ABSTRACT
PURPOSE
We aimed to compare the diagnostic performance and interobserver variability in breast tumor classification with or without the aid of an innovative dual-mode artificial intelligence (AI) architecture, which can automatically integrate information from ultrasonography (US) and shear-wave elastography (SWE).
METHODS
Diagnostic performance assessment was performed with a test subset, containing 599 images (from September 2018 to February 2019) from 91 patients including 64 benign and 27 malignant breast tumors. Six radiologists (three inexperienced, three experienced) were assigned to read images independently (independent diagnosis) and then make a secondary diagnosis with the knowledge of AI results. Sensitivity, specificity, accuracy, receiver-operator characteristics (ROC) curve analysis and Cohen's κ statistics were calculated.
RESULTS
In the inexperienced radiologists’ group, the average area under the ROC curve (AUC) for diagnostic performance increased from 0.722 to 0.765 (p = 0.050) with secondary diagnosis using US-mode and from 0.794 to 0.834 (p = 0.019) with secondary diagnosis using dual-mode compared with independent diagnosis. In the experienced radiologists’ group, the average AUC for diagnostic performance was significantly higher with AI system using the US-mode (0.812 vs. 0.833, p = 0.039), but not for dual-mode (0.858 vs. 0.866, p = 0.458).
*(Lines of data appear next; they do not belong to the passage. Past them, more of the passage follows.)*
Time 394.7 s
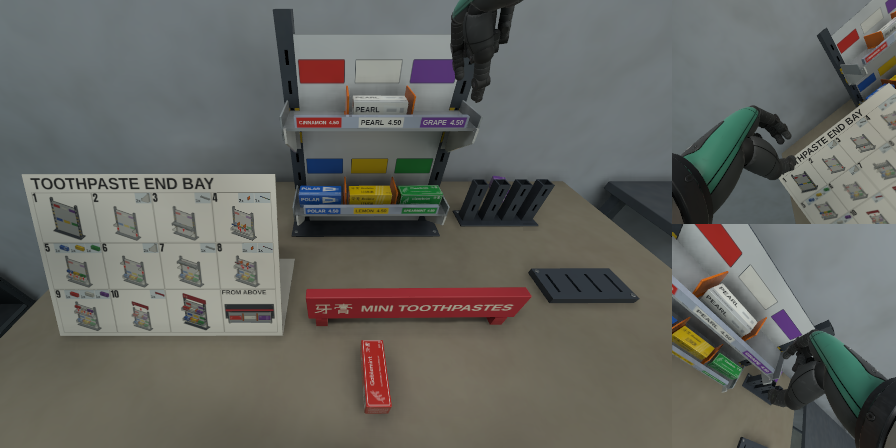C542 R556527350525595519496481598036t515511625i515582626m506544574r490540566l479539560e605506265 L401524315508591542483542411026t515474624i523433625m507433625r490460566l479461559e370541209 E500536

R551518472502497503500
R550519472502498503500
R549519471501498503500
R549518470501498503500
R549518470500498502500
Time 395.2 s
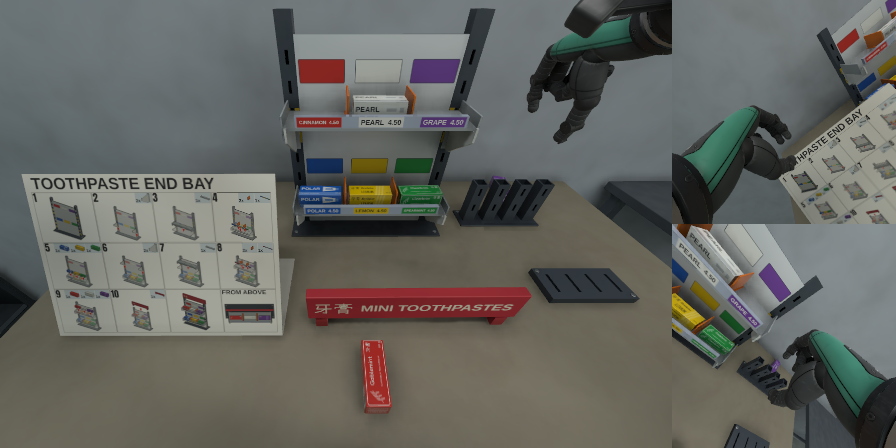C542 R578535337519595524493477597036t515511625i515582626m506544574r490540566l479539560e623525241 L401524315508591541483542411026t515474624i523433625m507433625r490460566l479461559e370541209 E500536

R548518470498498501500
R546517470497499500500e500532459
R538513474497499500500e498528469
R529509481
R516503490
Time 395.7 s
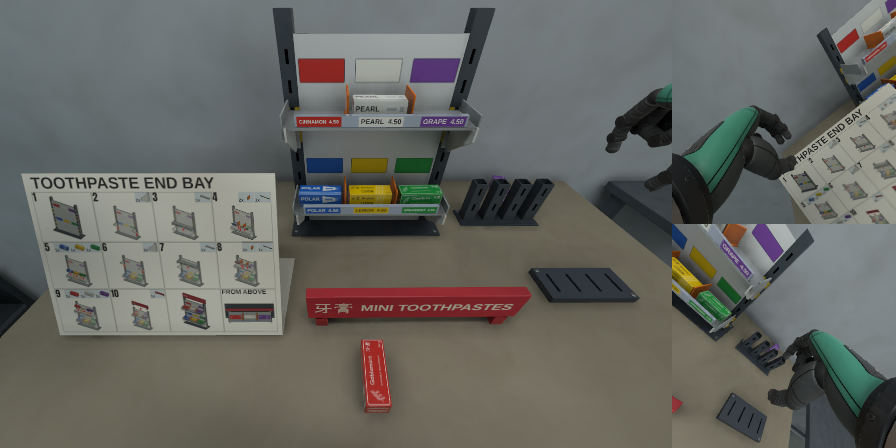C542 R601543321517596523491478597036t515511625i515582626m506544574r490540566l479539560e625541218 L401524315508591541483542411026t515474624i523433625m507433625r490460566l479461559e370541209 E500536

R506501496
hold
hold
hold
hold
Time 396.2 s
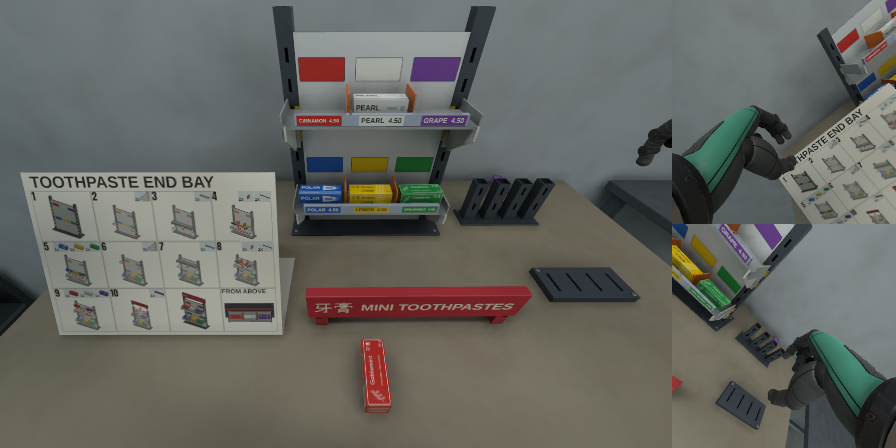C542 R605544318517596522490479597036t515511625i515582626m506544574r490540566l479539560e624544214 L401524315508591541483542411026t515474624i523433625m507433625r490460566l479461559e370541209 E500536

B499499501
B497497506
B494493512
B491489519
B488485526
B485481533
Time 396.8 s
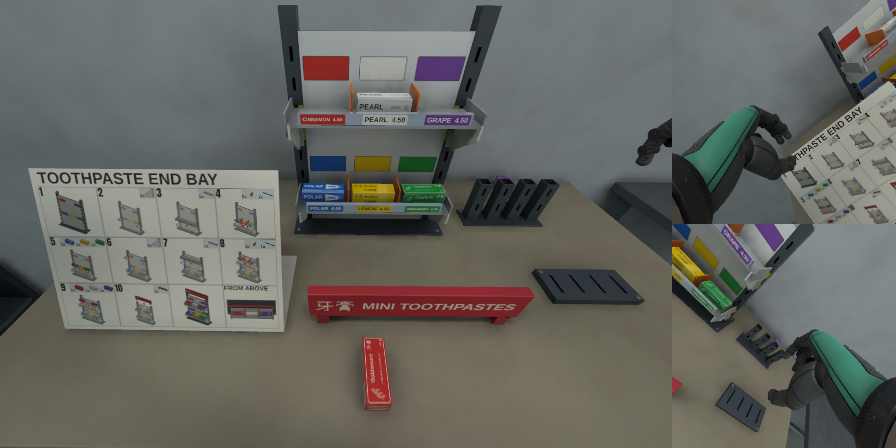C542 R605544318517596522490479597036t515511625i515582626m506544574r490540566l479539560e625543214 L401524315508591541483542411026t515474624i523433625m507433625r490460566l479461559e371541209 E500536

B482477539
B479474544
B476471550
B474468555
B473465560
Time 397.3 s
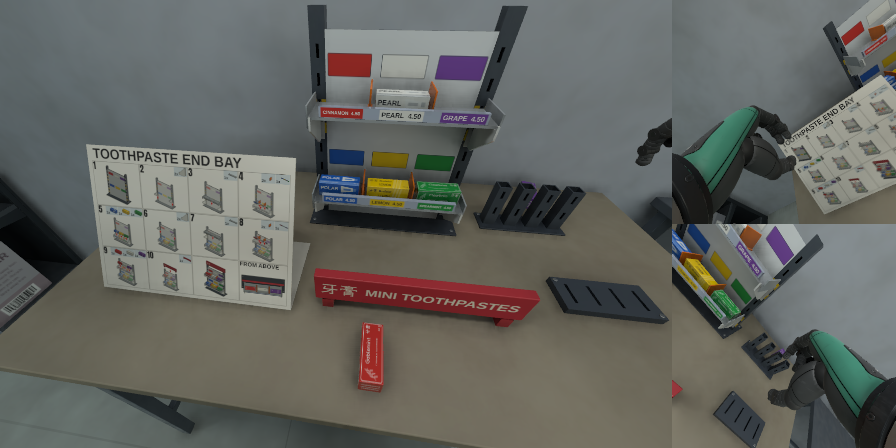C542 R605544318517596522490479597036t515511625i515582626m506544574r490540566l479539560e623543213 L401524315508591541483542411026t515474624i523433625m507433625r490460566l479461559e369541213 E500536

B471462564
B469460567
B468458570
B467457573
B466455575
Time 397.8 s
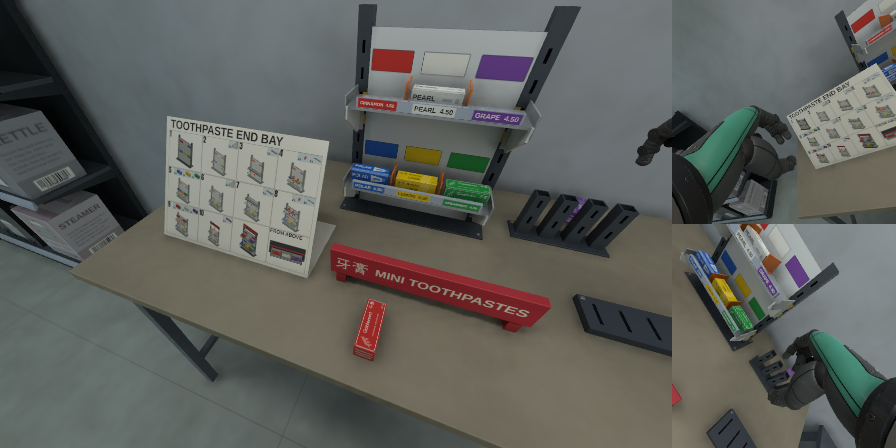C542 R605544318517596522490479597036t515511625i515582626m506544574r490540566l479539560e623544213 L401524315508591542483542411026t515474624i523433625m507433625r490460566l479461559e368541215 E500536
Using the US-mode, interobserver agreement among all radiologists improved from fair to moderate (p = 0.003). Using the dual-mode, substantial agreement was seen among the experienced radiologists (0.65 to 0.74, p = 0.017) and all radiologists (0.62 to 0.73, p = 0.001).
CONCLUSION
AI assistance provides a more pronounced improvement in diagnostic performance for the inexperienced radiologists; meanwhile, the experienced radiologists benefit more from AI in reducing interobserver variability.